Database modeling for international and multilingual purposes

I need to create a large scale DB Model for a web application that will be multilingual.
One doubt that I've every time I think on how to do it is how I can resolve having multiple translations for a field. A case example.
The table for language levels, that administrators can edit from the backend, can have multiple items like: basic, advance, fluent, mattern... In the near future probably it will be one more type. The admin goes to the backend and add a new level, it will sort it in the right position.. but how I handle all the translations for the final users?
Another problem with internationalization of a database is that probably for user studies can differ from USA to UK to DE... in every country they will have their levels (that probably it will be equivalent to another but finally, different).

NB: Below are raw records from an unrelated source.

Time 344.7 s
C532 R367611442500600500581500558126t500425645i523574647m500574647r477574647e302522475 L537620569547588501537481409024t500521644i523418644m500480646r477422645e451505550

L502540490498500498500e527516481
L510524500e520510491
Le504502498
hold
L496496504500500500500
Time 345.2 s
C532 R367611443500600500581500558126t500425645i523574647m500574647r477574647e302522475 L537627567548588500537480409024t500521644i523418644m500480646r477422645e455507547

And what about billing?
How you model this in a big scale?
Here is the way I would design the database:
Visualization by DB Designer Fork
The i18n table only contains a PK, so that any table just has to reference this PK to internationalize a field. The table translation is then in charge of linking this generic ID with the correct list of translations.

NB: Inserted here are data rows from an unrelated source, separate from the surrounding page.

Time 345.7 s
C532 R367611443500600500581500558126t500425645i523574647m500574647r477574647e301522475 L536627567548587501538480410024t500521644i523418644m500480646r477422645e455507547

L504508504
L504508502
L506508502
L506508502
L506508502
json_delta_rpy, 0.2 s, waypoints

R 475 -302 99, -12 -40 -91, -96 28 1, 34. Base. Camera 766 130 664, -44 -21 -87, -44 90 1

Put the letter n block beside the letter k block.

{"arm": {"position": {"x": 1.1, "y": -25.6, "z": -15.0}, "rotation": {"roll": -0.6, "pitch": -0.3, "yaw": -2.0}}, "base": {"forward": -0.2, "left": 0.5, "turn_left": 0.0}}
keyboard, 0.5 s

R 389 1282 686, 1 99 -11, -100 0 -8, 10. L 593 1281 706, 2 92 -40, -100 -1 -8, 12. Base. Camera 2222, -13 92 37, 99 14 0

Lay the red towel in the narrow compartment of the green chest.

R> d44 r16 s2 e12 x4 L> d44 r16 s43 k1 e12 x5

locale.id_locale is a VARCHAR(5) to manage both of en and en_US ISO syntaxes.
currency.id_currency is a CHAR(3) to manage the ISO 4217 syntax.
You can find two examples: page and newsletter. Both of these admin-managed entites need to internationalize their fields, respectively title/description and subject/content.
Here is an example query:
select
t_subject.tx_translation as subject,
t_content.tx_translation as content
from newsletter n
-- join for subject
inner join translation t_subject
on t_subject.id_i18n = n.i18n_subject
-- join for content
inner join translation t_content
on t_content.id_i18n = n.i18n_content
inner join locale l
-- condition for subject
on l.id_locale = t_subject.id_locale
-- condition for content
and l.id_locale = t_content.id_locale
-- locale condition
where l.id_locale = 'en_GB'
-- other conditions
and n.id_newsletter = 1
Note that this is a normalized data model. If you have a huge dataset, maybe you could think about denormalizing it to optimize your queries. You can also play with indexes to improve the queries performance (in some DB, foreign keys are automatically indexed, e.g. MySQL/InnoDB).

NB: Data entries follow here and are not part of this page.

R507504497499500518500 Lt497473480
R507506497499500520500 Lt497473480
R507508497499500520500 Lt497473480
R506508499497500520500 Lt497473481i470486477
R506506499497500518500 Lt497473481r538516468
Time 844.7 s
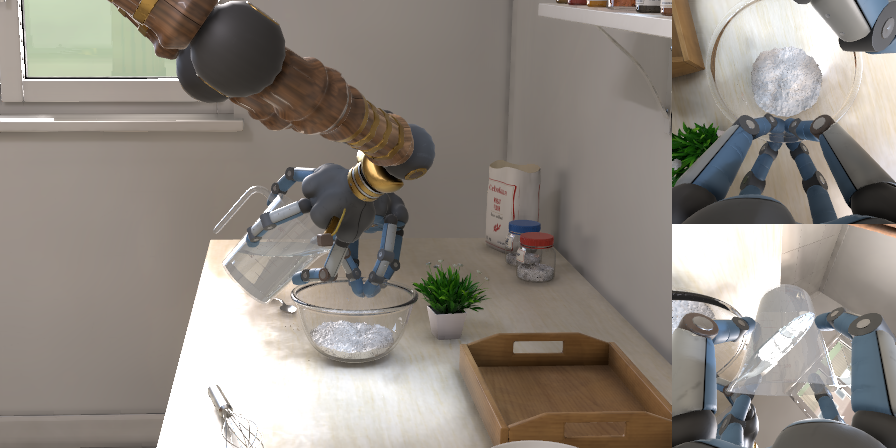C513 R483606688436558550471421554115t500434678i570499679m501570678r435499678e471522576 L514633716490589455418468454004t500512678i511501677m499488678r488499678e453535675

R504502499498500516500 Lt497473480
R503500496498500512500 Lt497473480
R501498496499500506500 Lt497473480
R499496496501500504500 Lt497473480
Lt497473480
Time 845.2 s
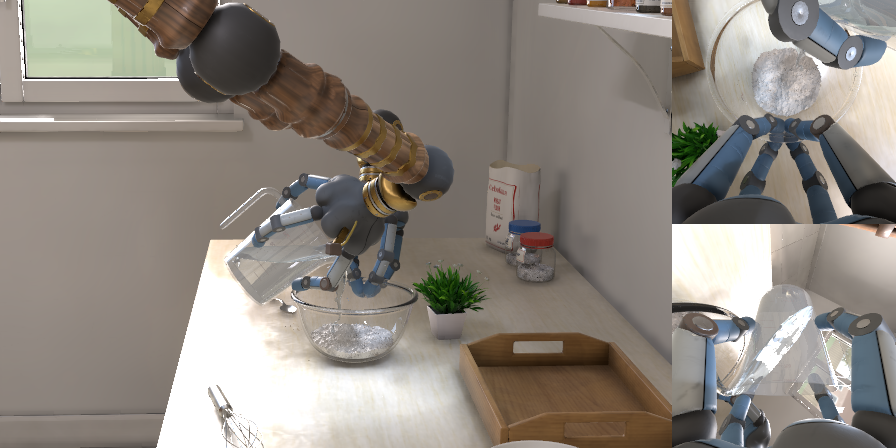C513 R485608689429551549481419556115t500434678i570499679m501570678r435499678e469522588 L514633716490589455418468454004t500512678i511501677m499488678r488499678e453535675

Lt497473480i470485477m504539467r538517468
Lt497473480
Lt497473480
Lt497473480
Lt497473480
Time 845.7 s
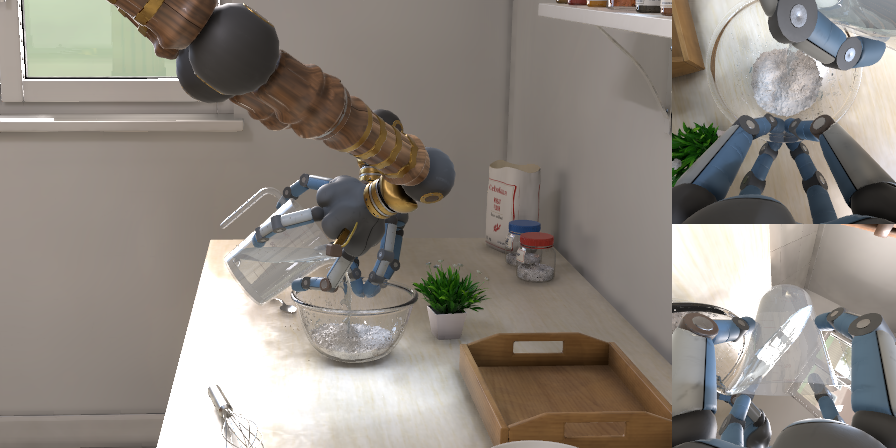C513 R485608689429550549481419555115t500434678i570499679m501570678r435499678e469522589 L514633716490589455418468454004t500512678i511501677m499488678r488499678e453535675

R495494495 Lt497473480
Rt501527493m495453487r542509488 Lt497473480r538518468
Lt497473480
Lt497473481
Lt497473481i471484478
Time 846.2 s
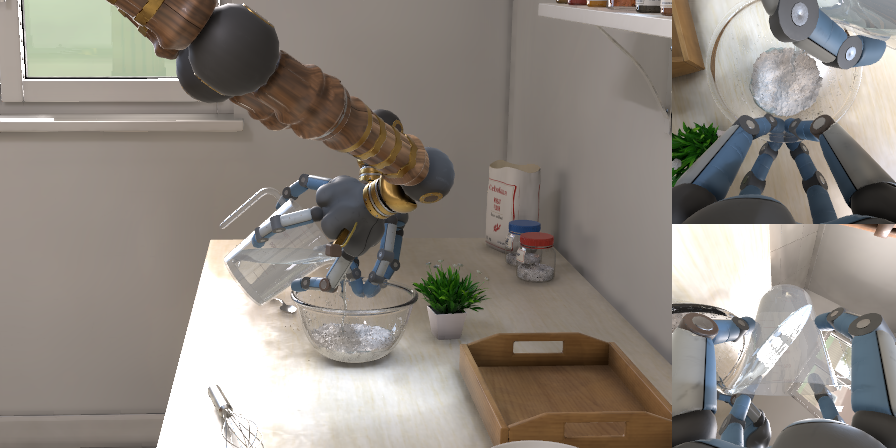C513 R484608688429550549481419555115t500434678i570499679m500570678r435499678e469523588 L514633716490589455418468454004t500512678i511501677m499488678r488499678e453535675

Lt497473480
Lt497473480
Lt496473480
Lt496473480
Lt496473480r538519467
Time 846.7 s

Some previous StackOverflow questions on this topic:
What are best practices for multi-language database design?
What's the best database structure to keep multilingual data?
Schema for a multilanguage database
How to use multilanguage database schema with ORM?
Some useful external resources:
Creating multilingual websites: Database Design
Multilanguage database design approach
Propel Gets I18n Behavior, And Why It Matters
The best approach often is, for every existing table, create a new table into which text items are moved; the PK of the new table is the PK of the old table together with the language.
In your case:
The table for language levels, that administrators can edit from the backend, can have multiple items like: basic, advance, fluent, mattern... In the near future probably it will be one more type. The admin goes to the backend and add a new level, it will sort it in the right position.. but how I handle all the translations for the final users?
Your existing table probably looks something like this:
+----+-------+---------+
| id | price | type |
+----+-------+---------+
| 1 | 299 | basic |
| 2 | 299 | advance |
| 3 | 399 | fluent |
| 4 | 0 | mattern |
+----+-------+---------+
It then becomes two tables:
+----+-------+ +----+------+-------------+
| id | price | | id | lang | type |
+----+-------+ +----+------+-------------+
| 1 | 299 | | 1 | en | basic |
| 2 | 299 | | 2 | en | advance |
| 3 | 399 | | 3 | en | fluent |
| 4 | 0 | | 4 | en | mattern |
+----+-------+ | 1 | fr | élémentaire |
| 2 | fr | avance |
| 3 | fr | couramment |
: : : :
+----+------+-------------+
Another problem with internationalitzation of a database is that probably for user studies can differ from USA to UK to DE... in every country they will have their levels (that probably it will be equivalent to another but finally, different). And what about billing?
All localisation can occur through a similar approach. Instead of just moving text fields to the new table, you could move any localisable fields - only those which are common to all locales will remain in the original table.